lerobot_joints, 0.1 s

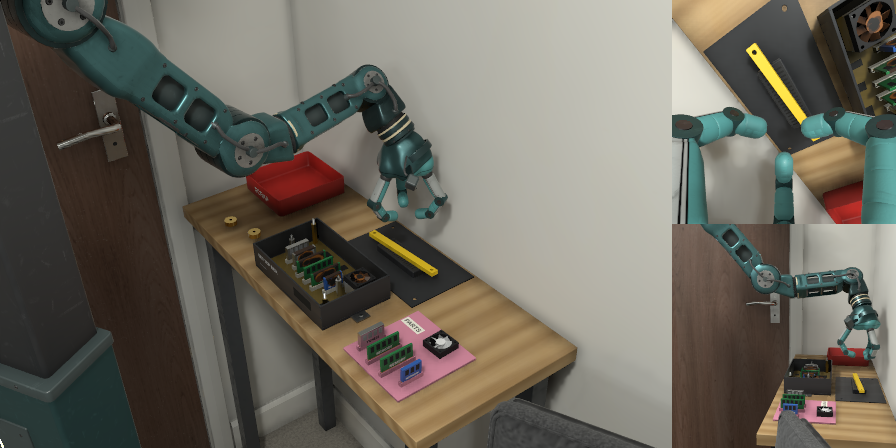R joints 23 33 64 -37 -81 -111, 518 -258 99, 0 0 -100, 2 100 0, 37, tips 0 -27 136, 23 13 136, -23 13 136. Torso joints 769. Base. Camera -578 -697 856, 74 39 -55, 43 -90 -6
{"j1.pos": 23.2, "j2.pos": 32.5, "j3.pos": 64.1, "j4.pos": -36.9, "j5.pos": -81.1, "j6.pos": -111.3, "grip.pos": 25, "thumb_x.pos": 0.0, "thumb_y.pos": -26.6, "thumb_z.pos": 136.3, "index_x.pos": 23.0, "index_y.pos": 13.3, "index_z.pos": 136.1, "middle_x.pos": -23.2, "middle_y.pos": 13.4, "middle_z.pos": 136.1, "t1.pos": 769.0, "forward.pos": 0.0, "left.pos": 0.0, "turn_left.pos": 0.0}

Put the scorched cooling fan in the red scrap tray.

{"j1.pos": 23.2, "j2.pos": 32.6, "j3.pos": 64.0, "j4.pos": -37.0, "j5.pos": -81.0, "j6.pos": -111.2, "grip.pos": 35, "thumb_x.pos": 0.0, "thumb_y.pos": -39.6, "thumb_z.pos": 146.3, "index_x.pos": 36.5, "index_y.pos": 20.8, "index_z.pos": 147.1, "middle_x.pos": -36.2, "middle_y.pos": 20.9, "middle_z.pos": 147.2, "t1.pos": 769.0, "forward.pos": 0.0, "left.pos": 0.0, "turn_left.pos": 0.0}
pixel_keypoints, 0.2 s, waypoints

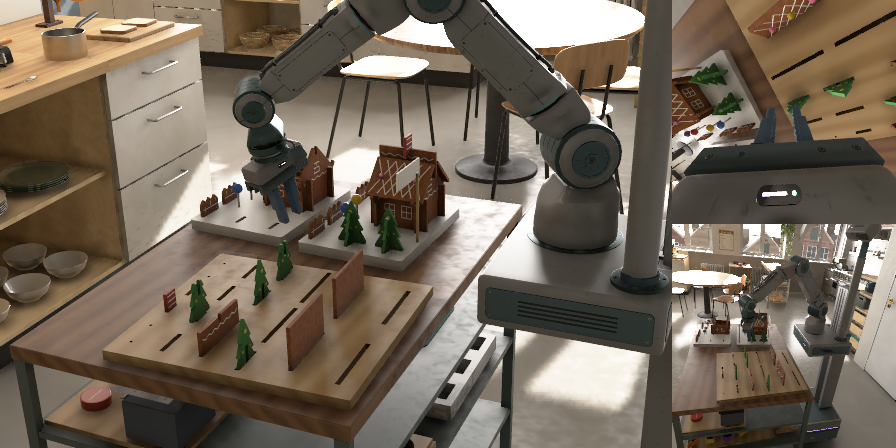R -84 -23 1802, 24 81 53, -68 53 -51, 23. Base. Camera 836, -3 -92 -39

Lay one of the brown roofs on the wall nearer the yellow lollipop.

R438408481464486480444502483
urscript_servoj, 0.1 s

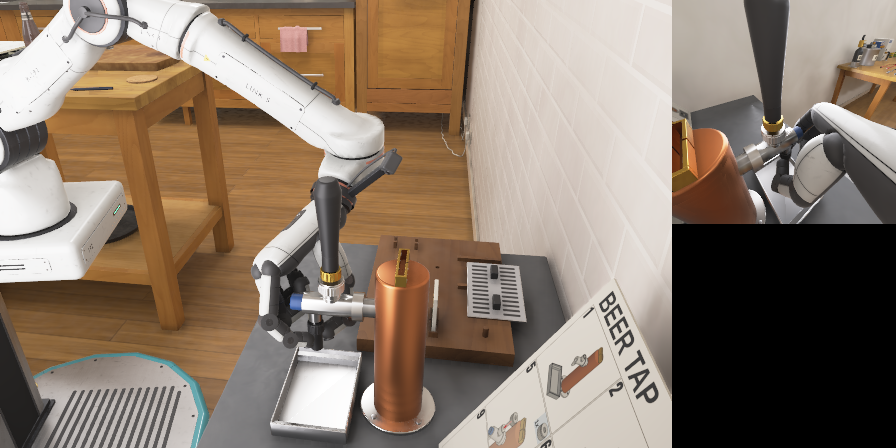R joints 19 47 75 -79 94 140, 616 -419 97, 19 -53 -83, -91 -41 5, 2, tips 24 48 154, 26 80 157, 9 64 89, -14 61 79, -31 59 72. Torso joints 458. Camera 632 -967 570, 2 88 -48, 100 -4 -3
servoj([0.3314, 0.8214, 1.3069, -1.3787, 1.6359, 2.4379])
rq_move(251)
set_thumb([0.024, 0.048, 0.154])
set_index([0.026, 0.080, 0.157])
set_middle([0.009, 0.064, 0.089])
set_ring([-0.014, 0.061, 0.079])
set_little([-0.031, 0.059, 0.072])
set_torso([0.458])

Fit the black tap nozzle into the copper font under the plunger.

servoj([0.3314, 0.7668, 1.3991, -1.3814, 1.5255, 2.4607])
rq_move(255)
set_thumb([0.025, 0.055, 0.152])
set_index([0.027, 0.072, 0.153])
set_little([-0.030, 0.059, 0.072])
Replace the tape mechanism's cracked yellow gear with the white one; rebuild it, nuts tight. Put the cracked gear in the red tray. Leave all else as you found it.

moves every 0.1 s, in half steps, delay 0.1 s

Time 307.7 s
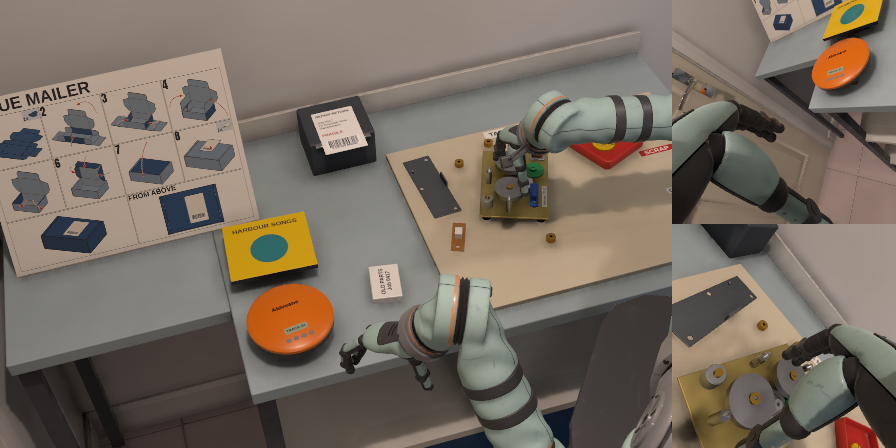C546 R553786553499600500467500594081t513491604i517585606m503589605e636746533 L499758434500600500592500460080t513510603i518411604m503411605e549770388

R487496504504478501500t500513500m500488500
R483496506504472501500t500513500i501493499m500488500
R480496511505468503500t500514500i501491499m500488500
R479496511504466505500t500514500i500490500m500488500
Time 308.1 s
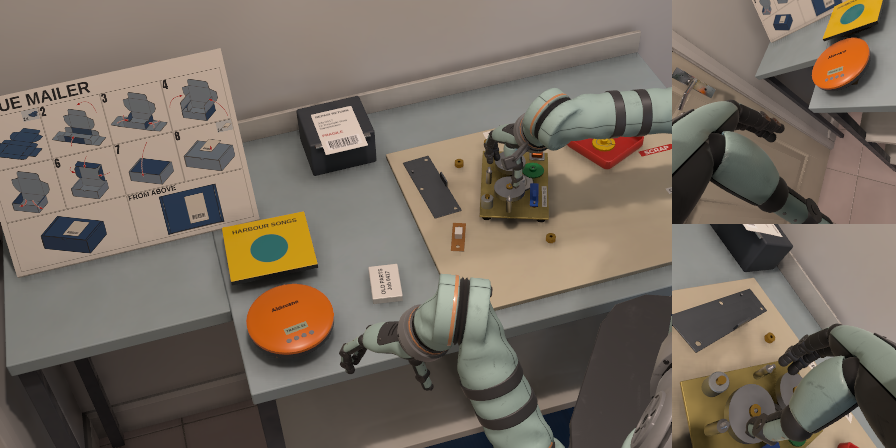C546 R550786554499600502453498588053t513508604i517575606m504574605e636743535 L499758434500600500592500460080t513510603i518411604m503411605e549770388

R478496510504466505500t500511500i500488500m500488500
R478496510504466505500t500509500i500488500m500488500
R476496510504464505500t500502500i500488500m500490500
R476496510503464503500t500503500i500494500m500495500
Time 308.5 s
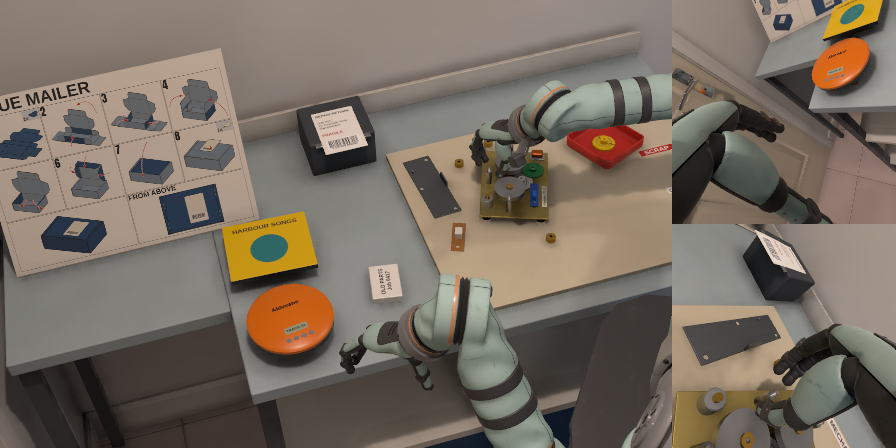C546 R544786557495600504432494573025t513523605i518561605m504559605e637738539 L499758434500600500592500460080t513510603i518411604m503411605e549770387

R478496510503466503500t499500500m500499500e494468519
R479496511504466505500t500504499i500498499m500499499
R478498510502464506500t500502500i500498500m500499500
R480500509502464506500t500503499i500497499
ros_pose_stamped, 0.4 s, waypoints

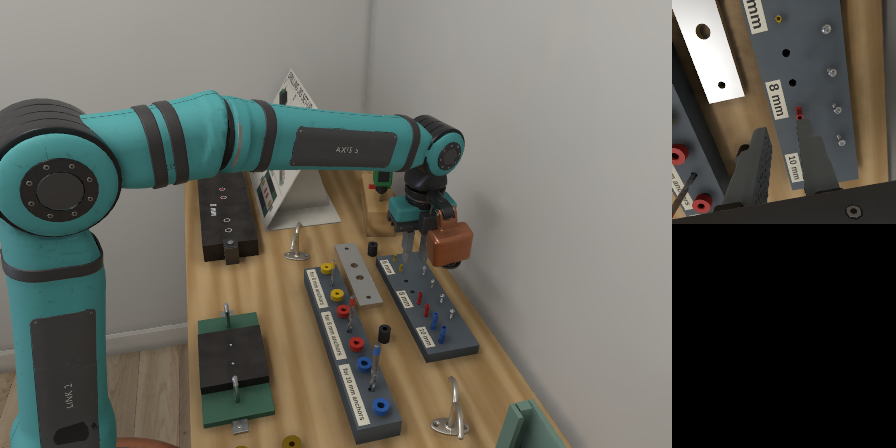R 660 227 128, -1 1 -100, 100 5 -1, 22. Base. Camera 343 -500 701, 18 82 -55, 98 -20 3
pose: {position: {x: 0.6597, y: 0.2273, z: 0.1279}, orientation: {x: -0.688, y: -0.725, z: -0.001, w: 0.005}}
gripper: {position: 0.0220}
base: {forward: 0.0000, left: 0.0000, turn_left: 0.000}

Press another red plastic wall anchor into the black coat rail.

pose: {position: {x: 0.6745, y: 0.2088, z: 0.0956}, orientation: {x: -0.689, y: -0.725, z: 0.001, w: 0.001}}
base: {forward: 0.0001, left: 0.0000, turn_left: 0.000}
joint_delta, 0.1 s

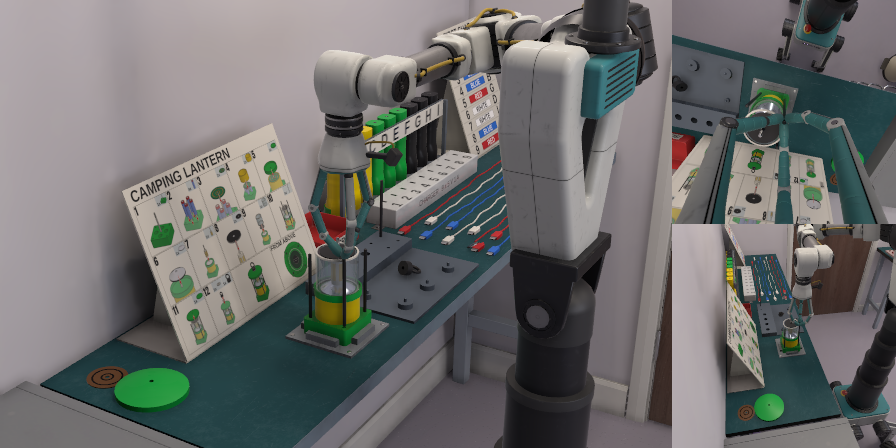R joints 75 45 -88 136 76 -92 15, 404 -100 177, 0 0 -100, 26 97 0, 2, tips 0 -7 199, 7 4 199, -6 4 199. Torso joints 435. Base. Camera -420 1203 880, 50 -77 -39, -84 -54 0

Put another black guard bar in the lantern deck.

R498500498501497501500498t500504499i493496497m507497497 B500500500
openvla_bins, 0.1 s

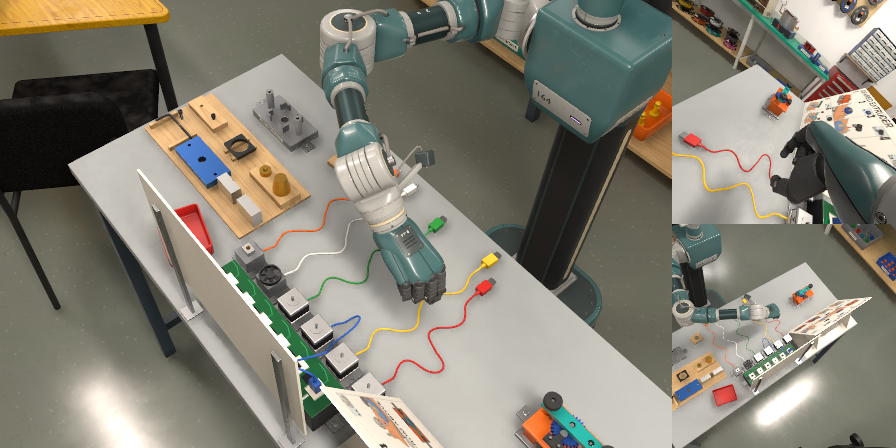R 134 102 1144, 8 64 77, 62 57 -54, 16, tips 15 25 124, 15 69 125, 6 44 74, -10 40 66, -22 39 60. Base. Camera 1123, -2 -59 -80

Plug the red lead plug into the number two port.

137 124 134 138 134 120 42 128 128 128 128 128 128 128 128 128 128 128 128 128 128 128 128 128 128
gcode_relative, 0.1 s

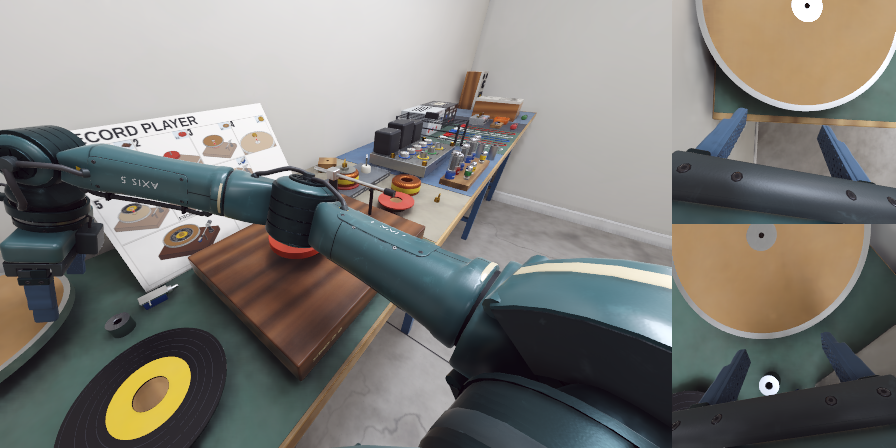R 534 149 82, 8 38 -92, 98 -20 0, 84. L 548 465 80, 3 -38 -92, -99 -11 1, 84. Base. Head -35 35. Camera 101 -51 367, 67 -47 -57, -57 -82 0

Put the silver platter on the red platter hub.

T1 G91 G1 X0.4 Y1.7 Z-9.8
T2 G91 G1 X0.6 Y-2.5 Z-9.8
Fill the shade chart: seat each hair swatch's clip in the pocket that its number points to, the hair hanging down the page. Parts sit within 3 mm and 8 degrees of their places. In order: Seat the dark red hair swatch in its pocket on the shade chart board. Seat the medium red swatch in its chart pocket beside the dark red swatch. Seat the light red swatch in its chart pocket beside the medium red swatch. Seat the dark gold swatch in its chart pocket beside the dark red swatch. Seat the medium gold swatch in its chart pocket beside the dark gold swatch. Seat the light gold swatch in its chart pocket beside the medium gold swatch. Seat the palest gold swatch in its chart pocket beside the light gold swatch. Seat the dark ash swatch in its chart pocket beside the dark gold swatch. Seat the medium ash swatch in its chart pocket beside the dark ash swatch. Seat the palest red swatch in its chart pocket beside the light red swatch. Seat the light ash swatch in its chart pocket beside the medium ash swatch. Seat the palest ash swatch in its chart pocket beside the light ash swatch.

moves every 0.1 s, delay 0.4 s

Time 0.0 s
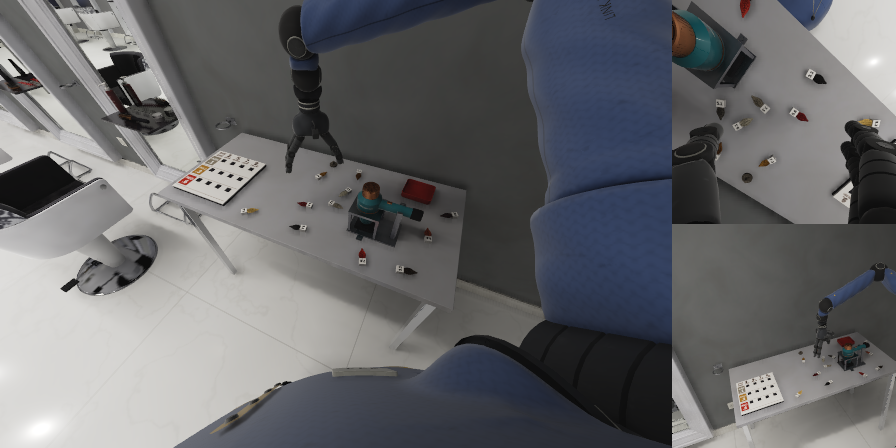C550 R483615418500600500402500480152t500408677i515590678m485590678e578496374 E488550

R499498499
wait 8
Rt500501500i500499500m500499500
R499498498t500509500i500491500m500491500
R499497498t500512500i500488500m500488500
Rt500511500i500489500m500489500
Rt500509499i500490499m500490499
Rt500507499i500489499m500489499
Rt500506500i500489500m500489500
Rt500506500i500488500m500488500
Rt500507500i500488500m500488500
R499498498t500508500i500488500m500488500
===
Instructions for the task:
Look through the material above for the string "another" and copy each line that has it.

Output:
Press another red plastic wall anchor into the black coat rail.
Put another black guard bar in the lantern deck.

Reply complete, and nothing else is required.